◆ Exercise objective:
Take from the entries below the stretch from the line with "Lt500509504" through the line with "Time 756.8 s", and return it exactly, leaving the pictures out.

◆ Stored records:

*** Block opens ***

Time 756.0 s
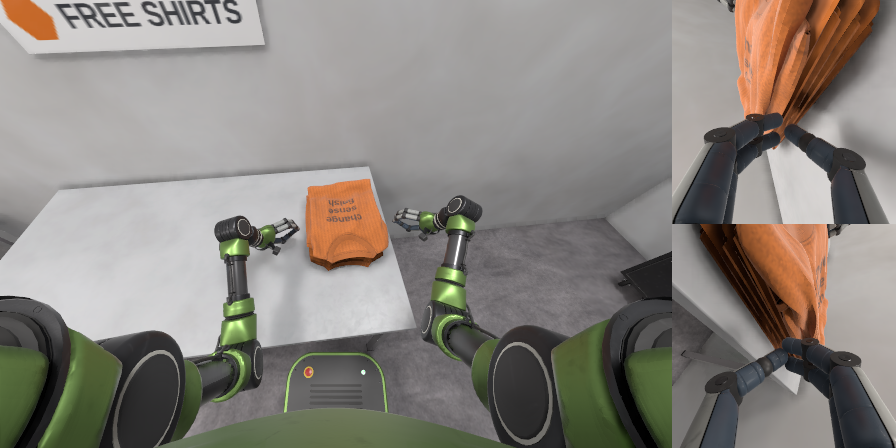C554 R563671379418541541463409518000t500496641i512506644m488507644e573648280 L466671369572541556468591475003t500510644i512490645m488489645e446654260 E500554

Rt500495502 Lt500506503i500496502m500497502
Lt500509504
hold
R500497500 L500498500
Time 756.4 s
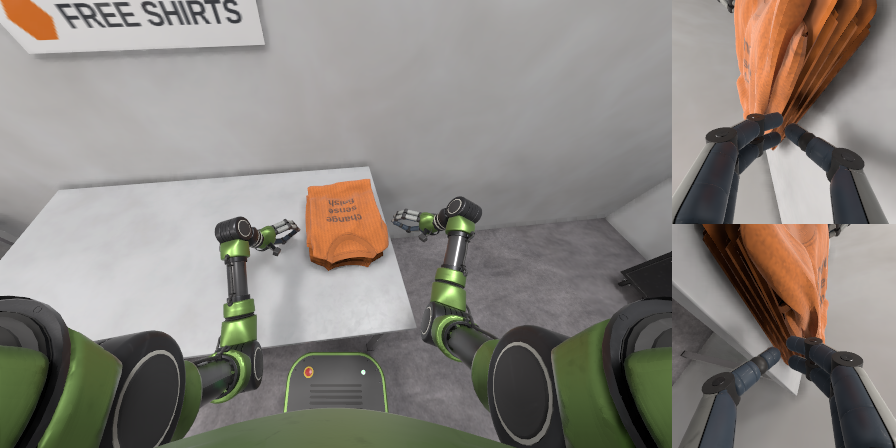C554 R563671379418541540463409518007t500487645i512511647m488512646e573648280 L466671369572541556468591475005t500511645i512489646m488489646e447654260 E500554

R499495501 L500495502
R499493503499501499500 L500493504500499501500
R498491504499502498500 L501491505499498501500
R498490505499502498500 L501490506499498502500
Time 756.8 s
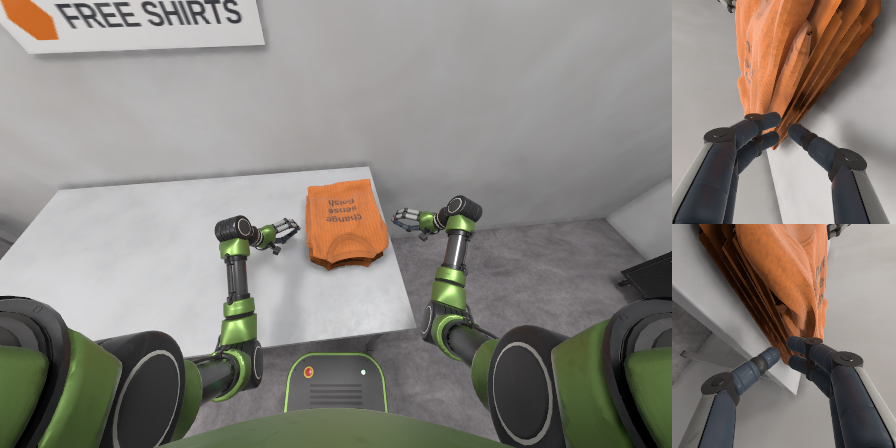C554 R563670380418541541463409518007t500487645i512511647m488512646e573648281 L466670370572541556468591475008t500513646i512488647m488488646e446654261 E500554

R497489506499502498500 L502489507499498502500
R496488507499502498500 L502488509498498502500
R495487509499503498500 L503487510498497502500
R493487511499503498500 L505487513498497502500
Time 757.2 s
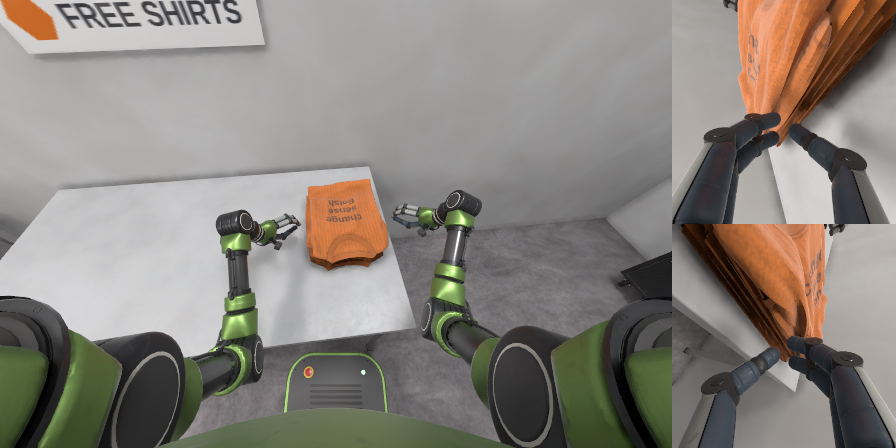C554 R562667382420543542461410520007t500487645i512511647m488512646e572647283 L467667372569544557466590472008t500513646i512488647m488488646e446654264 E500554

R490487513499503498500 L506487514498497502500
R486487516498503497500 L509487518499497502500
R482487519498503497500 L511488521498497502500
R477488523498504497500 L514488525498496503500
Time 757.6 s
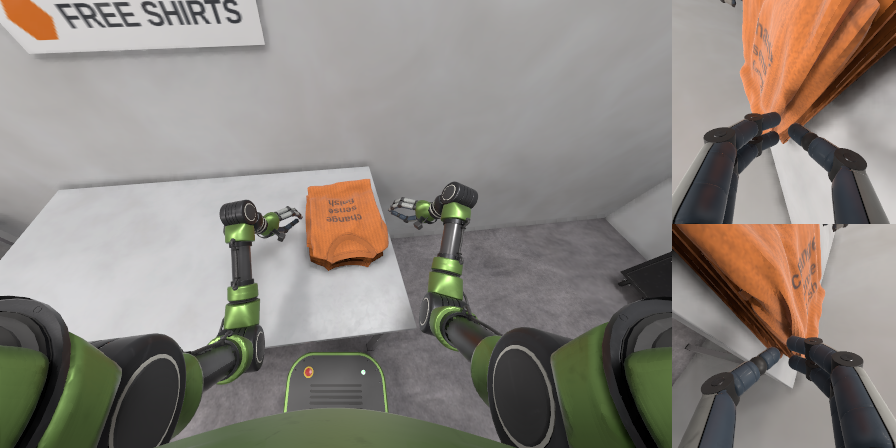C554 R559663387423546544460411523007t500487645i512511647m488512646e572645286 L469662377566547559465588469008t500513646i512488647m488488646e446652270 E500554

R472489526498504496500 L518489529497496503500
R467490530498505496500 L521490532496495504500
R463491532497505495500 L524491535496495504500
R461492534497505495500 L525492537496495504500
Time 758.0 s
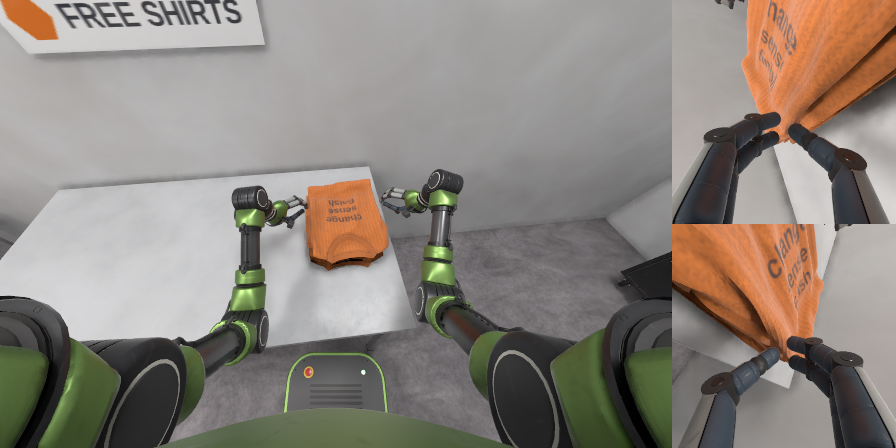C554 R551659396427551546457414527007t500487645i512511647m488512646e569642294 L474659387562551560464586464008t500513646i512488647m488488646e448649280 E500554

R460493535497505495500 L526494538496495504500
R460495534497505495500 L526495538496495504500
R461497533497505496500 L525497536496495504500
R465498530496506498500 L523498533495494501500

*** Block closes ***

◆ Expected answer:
Lt500509504
hold
R500497500 L500498500
Time 756.4 s
C554 R563671379418541540463409518007t500487645i512511647m488512646e573648280 L466671369572541556468591475005t500511645i512489646m488489646e447654260 E500554

R499495501 L500495502
R499493503499501499500 L500493504500499501500
R498491504499502498500 L501491505499498501500
R498490505499502498500 L501490506499498502500
Time 756.8 s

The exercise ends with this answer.